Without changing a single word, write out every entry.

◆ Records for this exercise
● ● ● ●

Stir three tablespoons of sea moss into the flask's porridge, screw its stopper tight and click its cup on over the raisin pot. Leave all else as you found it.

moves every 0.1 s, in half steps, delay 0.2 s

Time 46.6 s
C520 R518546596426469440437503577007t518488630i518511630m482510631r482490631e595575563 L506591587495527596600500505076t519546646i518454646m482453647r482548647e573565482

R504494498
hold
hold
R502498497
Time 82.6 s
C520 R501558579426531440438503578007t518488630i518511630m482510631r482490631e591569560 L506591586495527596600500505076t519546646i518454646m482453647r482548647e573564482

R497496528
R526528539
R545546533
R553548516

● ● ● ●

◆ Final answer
Stir three tablespoons of sea moss into the flask's porridge, screw its stopper tight and click its cup on over the raisin pot. Leave all else as you found it.

moves every 0.1 s, in half steps, delay 0.2 s

Time 46.6 s
C520 R518546596426469440437503577007t518488630i518511630m482510631r482490631e595575563 L506591587495527596600500505076t519546646i518454646m482453647r482548647e573565482

R504494498
hold
hold
R502498497
Time 82.6 s
C520 R501558579426531440438503578007t518488630i518511630m482510631r482490631e591569560 L506591586495527596600500505076t519546646i518454646m482453647r482548647e573564482

R497496528
R526528539
R545546533
R553548516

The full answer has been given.